The 5 Dimensions of IxD

  • 1D – Words/Texts
  • 2D – Visual Elements
  • 3D – Physical Space or Objects
  • 4D – Time
  • 5D – User Behavior


The 1st dimension of IxD looks at the words that are used on a website, mobile app or digital product. The words used in any element of the design can impact the user’s perception of the overall product. So, it’s important for designers to use concise language and tailor their tone to the intended audience.

Visual Elements

The dimension of visual elements includes non-written, graphic elements such as images, graphs, or typography. These elements are often used to support the written words or make a user interface design more visually appealing. 

Physical Space or Objects

The 3rd dimension involves the physical space or objects that the user will interact with when using the product. 


The 4th dimension, time, focuses on elements of the design that change periodically. This can include sound files, videos, gifs, or other animations. 

User Behavior

The last and perhaps most important dimension of IxD focuses on how the user interacts with the product. During the design process, interaction designers may employ usability testing to gauge user behavior and help create intuitive designs. 

a person taking a mobile phone image at a concert

2023 Job Outlook for Designers

While the world of tech is certainly going through an interesting time, there is good news! The United States Bureau of Labor Statistics predicts that jobs for digital designers, such as those who work in interaction design, are expected to grow in the coming years. 

“Overall employment of web developers and digital designers is projected to grow 23% from 2021 to 2031, much faster than the average for all occupations. About 21,800 openings for web developers and digital designers are projected each year, on average, over the decade.”

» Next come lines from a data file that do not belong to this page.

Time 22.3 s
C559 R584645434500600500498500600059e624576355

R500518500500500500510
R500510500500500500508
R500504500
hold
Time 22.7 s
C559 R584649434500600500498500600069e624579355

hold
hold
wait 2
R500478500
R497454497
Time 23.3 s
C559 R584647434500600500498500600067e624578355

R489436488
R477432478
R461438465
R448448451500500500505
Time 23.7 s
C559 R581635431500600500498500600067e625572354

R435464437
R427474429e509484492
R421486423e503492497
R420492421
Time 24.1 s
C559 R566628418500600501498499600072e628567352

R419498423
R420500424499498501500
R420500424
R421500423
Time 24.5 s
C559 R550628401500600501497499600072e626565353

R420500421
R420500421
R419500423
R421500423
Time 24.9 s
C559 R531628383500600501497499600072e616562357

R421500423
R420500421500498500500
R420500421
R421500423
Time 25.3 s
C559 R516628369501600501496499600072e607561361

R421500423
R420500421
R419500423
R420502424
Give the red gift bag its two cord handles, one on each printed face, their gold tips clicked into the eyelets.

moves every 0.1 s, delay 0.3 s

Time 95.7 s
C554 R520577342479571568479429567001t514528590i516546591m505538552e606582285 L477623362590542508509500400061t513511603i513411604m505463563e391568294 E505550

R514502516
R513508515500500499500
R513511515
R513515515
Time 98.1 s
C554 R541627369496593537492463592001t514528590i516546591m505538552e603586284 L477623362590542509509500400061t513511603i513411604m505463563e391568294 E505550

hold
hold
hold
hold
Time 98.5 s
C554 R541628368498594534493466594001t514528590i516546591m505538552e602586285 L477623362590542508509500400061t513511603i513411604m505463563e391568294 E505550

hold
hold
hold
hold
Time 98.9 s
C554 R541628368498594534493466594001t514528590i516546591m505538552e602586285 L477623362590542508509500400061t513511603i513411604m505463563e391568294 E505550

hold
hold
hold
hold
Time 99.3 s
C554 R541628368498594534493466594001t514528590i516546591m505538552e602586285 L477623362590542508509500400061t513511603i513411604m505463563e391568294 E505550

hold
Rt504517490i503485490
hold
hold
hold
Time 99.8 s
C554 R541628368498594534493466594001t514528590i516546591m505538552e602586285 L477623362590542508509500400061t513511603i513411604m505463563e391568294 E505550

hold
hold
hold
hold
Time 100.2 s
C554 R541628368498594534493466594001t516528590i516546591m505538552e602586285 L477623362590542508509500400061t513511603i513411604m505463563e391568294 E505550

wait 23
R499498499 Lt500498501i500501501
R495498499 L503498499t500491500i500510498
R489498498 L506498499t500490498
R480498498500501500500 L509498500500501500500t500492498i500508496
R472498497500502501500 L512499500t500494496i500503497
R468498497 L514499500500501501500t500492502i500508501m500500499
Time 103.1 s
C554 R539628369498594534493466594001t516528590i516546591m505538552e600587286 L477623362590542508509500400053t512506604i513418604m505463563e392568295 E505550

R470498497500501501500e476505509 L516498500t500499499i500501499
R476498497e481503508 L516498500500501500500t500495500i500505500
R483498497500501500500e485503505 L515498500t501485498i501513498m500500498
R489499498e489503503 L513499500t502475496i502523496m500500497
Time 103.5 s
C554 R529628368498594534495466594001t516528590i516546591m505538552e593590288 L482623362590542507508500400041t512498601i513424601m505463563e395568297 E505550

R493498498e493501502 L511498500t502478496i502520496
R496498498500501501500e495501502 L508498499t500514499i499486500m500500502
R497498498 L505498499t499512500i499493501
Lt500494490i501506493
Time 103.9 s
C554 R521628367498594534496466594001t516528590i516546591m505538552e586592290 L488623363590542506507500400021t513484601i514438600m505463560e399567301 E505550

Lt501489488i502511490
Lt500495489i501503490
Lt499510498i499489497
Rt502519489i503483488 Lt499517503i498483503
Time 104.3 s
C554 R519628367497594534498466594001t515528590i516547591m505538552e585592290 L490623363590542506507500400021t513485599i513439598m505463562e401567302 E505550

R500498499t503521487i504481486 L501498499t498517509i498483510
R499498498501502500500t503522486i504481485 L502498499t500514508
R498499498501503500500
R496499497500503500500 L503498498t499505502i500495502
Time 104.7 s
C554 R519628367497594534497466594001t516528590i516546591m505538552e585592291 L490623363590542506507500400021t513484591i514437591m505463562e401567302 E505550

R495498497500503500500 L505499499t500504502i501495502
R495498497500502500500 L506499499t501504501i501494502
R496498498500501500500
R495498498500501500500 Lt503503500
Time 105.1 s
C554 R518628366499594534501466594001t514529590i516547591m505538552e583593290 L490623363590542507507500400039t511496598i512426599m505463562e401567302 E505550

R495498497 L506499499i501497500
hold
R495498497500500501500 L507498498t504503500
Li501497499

– The United States Bureau of Labor Statistics Occupational Outlook Handbook: Web Developers and Digital Designers

Skills Needed to Work in Interaction Design

Like many design careers, the educational requirements for interaction designers varies from company to company – with some requiring a bachelor’s degree and others requiring a high school diploma coupled with previous work experience. 

However, there are key skill sets that design professionals should hone. Those include:

  • User Research
  • User Experience Design
  • Design Strategy
  • Empathy
  • Coding
  • Wire-framing & Prototyping
  • Knowledge of basic design principles
  • Knowledge of Adobe Photoshop and the rest of the Adobe Creative Suite 
  • Critical Thinking & Information Analysis
  • Collaboration
    • and many more skills, depending on where you land in the industry. 

“It is easy to fail when designing an interactive experience. Designers fail when they do not know the audience, integrate the threads of content and context, welcome the public properly, or make clear what the experience is and what the audience’s role in it will be.”

– Edwin Schlossberg, American Designer 

Common Job Titles for Those Who Work in IxD

Those who work in IxD can take a variety of career paths. Here are some common job titles to look out for. 

  • Interaction Designer
  • UX Designer
  • UI Designer
  • Visual Designer
  • Digital Designer
  • User Researcher
  • Product Researcher

Online Resources to Sharpen IxD Technical Skills

Interaction Design Foundation

Interaction Design Foundation offers a variety of self-paced certificate courses in user experience, journey mapping, and more! 

Interaction Design Specialization – UC San Diego

On Coursera’s platform for MOOCs, the University of California San Diego offers an IxD specialization that helps students hone skills in storyboarding, Heuristic evaluation, paper prototyping, R programming, A/B testing, and user experience design.